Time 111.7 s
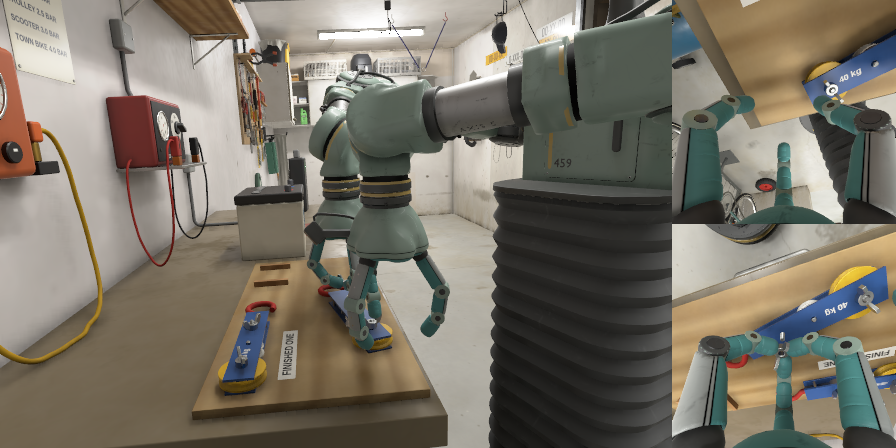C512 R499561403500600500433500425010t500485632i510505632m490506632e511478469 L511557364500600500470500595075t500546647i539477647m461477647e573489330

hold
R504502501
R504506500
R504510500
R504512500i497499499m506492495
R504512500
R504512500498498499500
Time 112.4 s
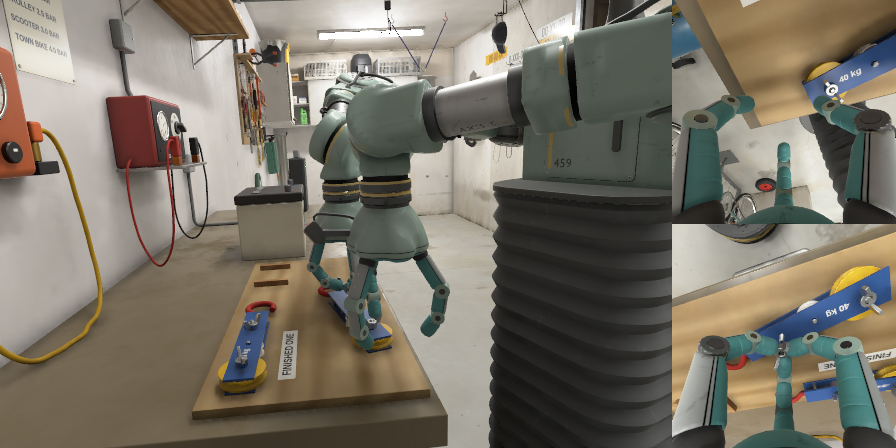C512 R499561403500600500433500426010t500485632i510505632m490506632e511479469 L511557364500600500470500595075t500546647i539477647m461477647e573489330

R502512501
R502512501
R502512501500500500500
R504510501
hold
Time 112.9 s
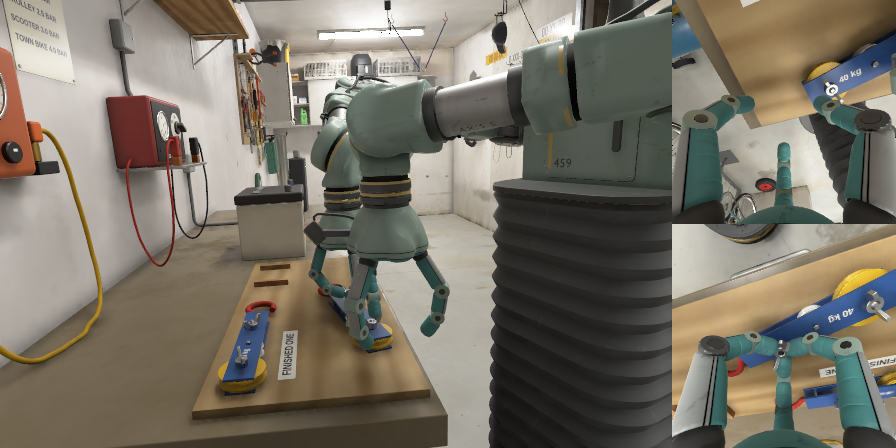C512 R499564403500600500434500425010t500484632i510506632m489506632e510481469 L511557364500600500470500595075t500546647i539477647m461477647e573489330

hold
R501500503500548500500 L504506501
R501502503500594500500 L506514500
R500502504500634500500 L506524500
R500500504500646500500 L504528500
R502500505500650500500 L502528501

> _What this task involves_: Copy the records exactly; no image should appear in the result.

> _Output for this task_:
Time 111.7 s
C512 R499561403500600500433500425010t500485632i510505632m490506632e511478469 L511557364500600500470500595075t500546647i539477647m461477647e573489330

hold
R504502501
R504506500
R504510500
R504512500i497499499m506492495
R504512500
R504512500498498499500
Time 112.4 s
C512 R499561403500600500433500426010t500485632i510505632m490506632e511479469 L511557364500600500470500595075t500546647i539477647m461477647e573489330

R502512501
R502512501
R502512501500500500500
R504510501
hold
Time 112.9 s
C512 R499564403500600500434500425010t500484632i510506632m489506632e510481469 L511557364500600500470500595075t500546647i539477647m461477647e573489330

hold
R501500503500548500500 L504506501
R501502503500594500500 L506514500
R500502504500634500500 L506524500
R500500504500646500500 L504528500
R502500505500650500500 L502528501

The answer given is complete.